ISLAMABAD: According to a source and the US State Department, the new US special envoy for Afghanistan, Thomas West, will visit Pakistan this week for a meeting with the Taliban foreign minister and top diplomats from China and Russia.
It will be West’s first trip to the region since succeeding Zalmay Khalilzad, the long-serving diplomat who oversaw the negotiations that led to the US pullout from Afghanistan.
The Afghan Taliban’s new foreign minister, Amir Khan Muttaqi, will attend the “troika plus” meeting in Islamabad on Thursday, a senior Pakistani government official told AFP on condition of anonymity.
West also planned to travel to Russia and India, according to the State Department.

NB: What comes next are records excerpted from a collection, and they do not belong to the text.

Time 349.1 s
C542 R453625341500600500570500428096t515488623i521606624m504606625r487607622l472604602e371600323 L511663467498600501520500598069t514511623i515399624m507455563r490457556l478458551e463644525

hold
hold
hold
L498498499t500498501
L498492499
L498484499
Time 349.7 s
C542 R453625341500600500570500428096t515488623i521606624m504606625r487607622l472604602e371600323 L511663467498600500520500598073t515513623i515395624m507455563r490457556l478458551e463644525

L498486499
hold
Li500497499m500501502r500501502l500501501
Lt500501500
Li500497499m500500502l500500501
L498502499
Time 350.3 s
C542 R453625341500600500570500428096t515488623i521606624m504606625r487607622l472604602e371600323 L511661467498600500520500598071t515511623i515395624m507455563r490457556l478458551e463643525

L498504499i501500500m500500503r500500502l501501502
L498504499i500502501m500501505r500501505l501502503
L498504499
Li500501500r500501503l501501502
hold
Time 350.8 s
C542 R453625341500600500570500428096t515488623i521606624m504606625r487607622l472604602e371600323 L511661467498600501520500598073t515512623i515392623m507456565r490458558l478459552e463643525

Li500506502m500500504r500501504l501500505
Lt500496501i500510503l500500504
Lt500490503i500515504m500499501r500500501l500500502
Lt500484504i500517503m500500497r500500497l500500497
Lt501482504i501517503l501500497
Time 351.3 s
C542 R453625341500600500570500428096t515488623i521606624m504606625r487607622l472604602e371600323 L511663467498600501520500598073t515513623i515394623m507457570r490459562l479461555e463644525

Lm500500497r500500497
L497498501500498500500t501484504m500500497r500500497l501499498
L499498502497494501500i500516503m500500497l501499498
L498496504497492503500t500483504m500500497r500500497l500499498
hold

“He will continue to make clear the expectations that we have of the Taliban and any future Afghan government, together with our partners,” State Department spokesman Ned Price said at a briefing this week.
The meeting is “mainly aimed at…finding measures to avert a humanitarian crisis and looking into the chances of establishing up an inclusive administration in Afghanistan,” according to a senior Pakistani official.
The United Nations has repeatedly warned that Afghanistan is on the verge of becoming the world’s worst humanitarian crisis, with more than half of the nation suffering from “acute” food shortages and millions forced to choose between migration and famine throughout the winter.
West, who was in Brussels this week to brief NATO on US operations with the Taliban, told reporters that Daesh had “pretty clearly” expressed a wish for aid to be restored, as well as for international ties to be normalised and sanctions to be lifted.
On those problems, he urged partners to work together, saying that Washington “cannot accomplish any of these things on our own.”